The repository includes code to generate:
- Boxplots: These show the median, quartiles, and outliers for each dataset, providing a quick visual summary of the distributions.
- Violin Plots: These combine box plots with kernel density estimation to give a richer depiction of the data density around the values.
- Histograms: These illustrate the frequency distributions of the datasets, allowing for the observation of data groupings and patterns.
- Kernel Density Estimation (KDE) Plots: These smooth histograms to summarize the data's distribution with a continuous line.
- Cumulative Distribution Function (CDF) Plots: These indicate the probability of a data point falling below a particular value.
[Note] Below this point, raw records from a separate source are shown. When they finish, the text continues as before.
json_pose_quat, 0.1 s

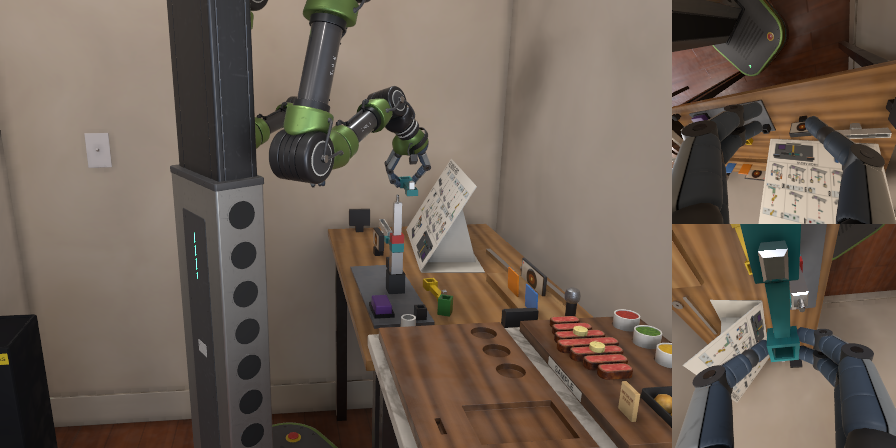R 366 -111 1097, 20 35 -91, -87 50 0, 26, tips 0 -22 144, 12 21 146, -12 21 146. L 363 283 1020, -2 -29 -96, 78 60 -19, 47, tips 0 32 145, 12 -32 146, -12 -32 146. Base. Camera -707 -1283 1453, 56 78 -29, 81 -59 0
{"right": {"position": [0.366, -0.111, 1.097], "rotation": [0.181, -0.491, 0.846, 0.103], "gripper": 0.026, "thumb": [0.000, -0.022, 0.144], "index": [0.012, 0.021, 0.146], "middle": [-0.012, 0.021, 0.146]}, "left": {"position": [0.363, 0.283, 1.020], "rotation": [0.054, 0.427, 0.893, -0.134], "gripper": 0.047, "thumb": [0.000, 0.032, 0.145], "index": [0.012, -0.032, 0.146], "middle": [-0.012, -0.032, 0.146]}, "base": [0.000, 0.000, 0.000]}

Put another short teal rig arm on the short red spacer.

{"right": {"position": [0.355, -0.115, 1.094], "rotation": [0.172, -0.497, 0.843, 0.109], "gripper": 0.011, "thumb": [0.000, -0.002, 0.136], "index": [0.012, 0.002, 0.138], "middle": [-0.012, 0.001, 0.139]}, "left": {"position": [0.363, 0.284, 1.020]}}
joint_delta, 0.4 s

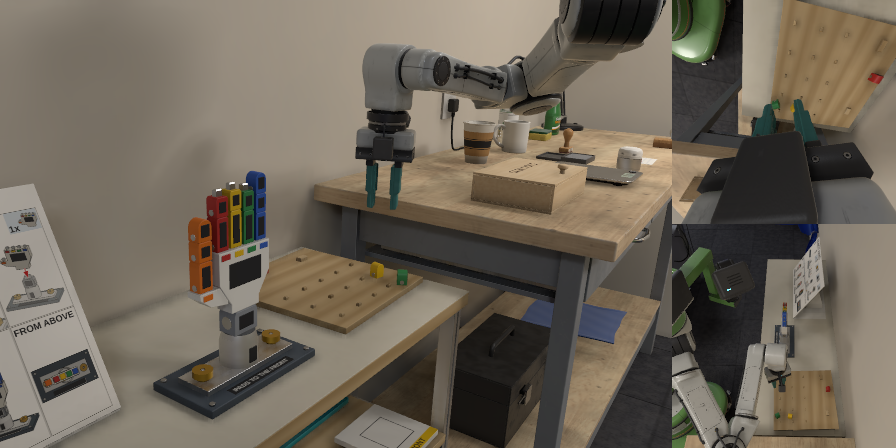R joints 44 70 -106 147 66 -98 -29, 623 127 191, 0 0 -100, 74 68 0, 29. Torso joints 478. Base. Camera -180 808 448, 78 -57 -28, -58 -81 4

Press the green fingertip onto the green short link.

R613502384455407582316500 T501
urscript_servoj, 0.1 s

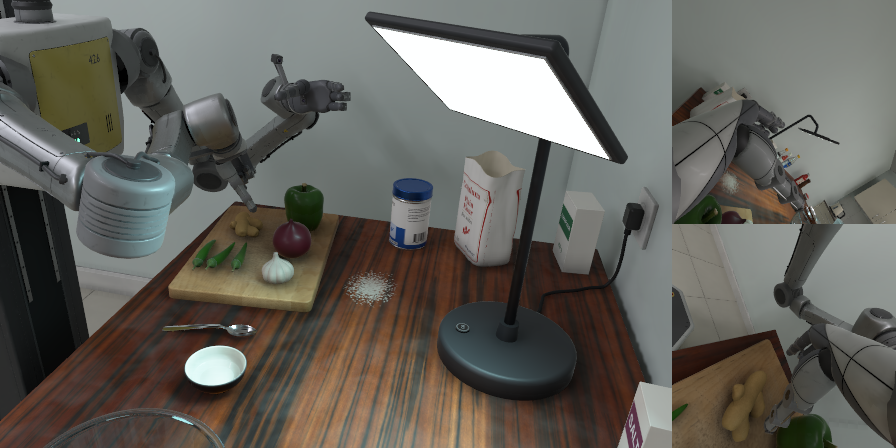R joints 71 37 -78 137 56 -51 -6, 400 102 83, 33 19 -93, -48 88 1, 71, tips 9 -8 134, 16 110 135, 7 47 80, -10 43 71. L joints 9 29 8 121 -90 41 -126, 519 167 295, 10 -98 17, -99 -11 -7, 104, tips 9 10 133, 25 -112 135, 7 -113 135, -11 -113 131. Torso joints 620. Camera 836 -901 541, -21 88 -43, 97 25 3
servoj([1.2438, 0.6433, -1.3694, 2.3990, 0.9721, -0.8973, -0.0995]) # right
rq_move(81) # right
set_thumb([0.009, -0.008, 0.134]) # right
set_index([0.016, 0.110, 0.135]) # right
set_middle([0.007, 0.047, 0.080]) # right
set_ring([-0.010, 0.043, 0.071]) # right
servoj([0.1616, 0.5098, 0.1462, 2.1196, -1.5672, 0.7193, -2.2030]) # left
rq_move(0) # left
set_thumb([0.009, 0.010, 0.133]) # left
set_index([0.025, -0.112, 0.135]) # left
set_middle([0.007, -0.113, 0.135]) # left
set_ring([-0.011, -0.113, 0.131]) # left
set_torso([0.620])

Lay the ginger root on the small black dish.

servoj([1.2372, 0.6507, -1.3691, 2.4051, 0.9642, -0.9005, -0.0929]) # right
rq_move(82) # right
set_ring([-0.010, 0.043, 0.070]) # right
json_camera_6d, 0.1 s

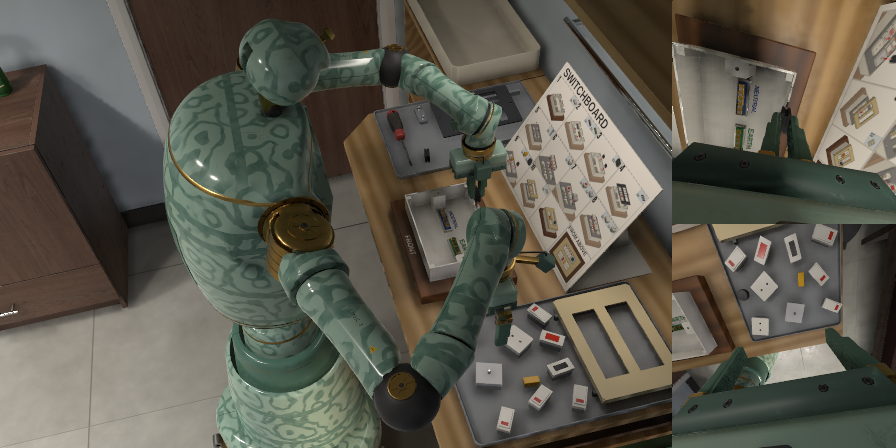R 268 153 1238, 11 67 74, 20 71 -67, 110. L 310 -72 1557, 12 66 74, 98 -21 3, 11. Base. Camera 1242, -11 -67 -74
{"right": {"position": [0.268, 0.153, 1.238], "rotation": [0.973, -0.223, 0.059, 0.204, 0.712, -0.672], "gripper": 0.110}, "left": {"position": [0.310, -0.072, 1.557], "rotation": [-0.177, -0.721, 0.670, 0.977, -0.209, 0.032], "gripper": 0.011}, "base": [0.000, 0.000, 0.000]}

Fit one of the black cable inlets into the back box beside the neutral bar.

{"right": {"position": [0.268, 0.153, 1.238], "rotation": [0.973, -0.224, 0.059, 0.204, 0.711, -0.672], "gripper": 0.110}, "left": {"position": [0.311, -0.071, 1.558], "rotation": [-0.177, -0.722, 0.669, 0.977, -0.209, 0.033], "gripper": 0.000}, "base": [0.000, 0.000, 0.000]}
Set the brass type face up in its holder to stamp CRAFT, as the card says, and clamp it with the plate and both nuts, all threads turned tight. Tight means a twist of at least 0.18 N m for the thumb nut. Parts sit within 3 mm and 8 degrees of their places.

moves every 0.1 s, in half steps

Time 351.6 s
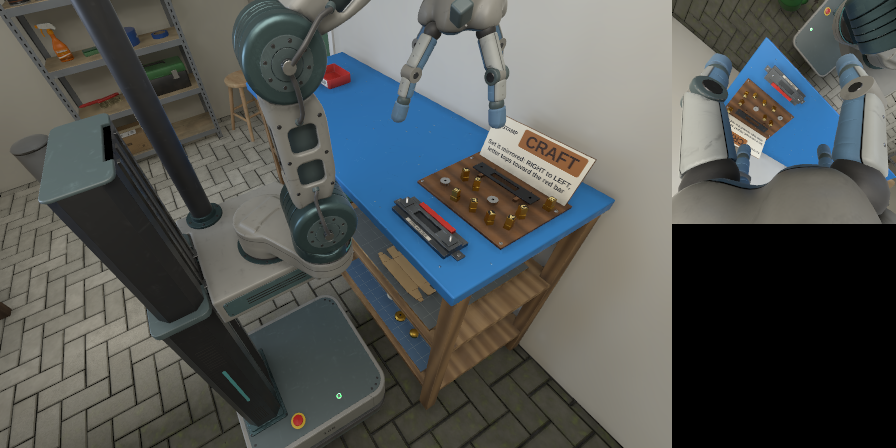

- Swarm Plots: These plot each individual data point and are useful for showing data clustering and spotting outliers without any data binning.
Each visualization is saved as an SVG file for high-quality representations, and all plots are displayed inline for immediate review.
This comprehensive suite of visualizations serves as a foundational tool for statistical analysis, suitable for exploratory data analysis (EDA), quality control, and comparison of data from two different conditions or sources. It's an invaluable resource for data analysts, scientists, and statisticians looking to understand and present their data distributions effectively.